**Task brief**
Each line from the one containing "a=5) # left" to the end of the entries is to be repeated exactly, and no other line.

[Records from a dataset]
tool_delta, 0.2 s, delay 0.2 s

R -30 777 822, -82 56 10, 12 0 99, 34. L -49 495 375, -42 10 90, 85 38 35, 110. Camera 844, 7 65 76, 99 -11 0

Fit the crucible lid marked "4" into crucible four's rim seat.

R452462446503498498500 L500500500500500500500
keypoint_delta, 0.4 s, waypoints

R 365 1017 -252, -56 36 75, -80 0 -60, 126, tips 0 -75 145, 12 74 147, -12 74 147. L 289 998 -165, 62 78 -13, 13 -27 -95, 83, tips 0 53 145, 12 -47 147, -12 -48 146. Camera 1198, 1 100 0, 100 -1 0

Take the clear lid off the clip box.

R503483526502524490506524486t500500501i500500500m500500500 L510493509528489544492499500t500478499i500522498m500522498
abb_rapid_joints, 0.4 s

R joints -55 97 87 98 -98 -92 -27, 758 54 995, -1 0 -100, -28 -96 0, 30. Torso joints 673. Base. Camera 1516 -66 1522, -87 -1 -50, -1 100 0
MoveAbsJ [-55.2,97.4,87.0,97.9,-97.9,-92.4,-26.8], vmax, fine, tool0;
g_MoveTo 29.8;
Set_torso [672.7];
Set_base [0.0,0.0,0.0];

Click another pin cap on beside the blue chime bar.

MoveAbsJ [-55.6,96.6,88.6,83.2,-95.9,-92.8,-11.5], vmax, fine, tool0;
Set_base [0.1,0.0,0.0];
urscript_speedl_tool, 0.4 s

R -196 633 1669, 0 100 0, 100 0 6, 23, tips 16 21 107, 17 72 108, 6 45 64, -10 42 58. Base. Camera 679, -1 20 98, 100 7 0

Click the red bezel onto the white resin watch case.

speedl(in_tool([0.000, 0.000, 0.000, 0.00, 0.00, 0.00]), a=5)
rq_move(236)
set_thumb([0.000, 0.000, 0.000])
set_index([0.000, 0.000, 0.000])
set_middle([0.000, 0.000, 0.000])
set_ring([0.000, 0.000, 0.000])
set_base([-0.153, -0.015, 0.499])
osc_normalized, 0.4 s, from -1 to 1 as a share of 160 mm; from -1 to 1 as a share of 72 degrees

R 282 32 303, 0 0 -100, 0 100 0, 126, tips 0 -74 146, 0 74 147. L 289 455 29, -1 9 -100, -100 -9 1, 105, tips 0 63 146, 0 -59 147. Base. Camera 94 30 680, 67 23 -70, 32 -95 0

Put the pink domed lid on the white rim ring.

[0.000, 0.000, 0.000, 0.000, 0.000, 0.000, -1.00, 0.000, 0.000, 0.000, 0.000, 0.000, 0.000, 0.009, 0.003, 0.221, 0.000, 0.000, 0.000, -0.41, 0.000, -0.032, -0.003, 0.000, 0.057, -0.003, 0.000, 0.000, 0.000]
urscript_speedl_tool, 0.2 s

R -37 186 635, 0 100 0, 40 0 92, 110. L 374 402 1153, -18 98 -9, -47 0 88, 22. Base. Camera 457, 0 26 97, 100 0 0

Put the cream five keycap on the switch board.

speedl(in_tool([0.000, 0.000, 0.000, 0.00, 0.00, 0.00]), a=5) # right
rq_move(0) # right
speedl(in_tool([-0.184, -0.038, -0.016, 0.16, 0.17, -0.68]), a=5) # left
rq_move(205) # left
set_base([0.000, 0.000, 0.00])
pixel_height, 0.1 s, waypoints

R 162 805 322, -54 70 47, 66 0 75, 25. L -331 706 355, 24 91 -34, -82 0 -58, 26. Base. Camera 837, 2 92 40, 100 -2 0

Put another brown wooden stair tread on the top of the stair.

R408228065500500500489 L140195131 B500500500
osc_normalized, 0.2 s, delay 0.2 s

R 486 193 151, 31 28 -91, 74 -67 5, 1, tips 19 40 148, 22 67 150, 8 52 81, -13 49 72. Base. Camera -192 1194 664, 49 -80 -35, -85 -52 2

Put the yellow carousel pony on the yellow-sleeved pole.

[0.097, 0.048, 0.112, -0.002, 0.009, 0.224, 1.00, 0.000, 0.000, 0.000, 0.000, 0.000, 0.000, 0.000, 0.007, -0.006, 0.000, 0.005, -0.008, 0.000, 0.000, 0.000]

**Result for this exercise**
speedl(in_tool([-0.184, -0.038, -0.016, 0.16, 0.17, -0.68]), a=5) # left
rq_move(205) # left
set_base([0.000, 0.000, 0.00])
pixel_height, 0.1 s, waypoints

R 162 805 322, -54 70 47, 66 0 75, 25. L -331 706 355, 24 91 -34, -82 0 -58, 26. Base. Camera 837, 2 92 40, 100 -2 0

Put another brown wooden stair tread on the top of the stair.

R408228065500500500489 L140195131 B500500500
osc_normalized, 0.2 s, delay 0.2 s

R 486 193 151, 31 28 -91, 74 -67 5, 1, tips 19 40 148, 22 67 150, 8 52 81, -13 49 72. Base. Camera -192 1194 664, 49 -80 -35, -85 -52 2

Put the yellow carousel pony on the yellow-sleeved pole.

[0.097, 0.048, 0.112, -0.002, 0.009, 0.224, 1.00, 0.000, 0.000, 0.000, 0.000, 0.000, 0.000, 0.000, 0.007, -0.006, 0.000, 0.005, -0.008, 0.000, 0.000, 0.000]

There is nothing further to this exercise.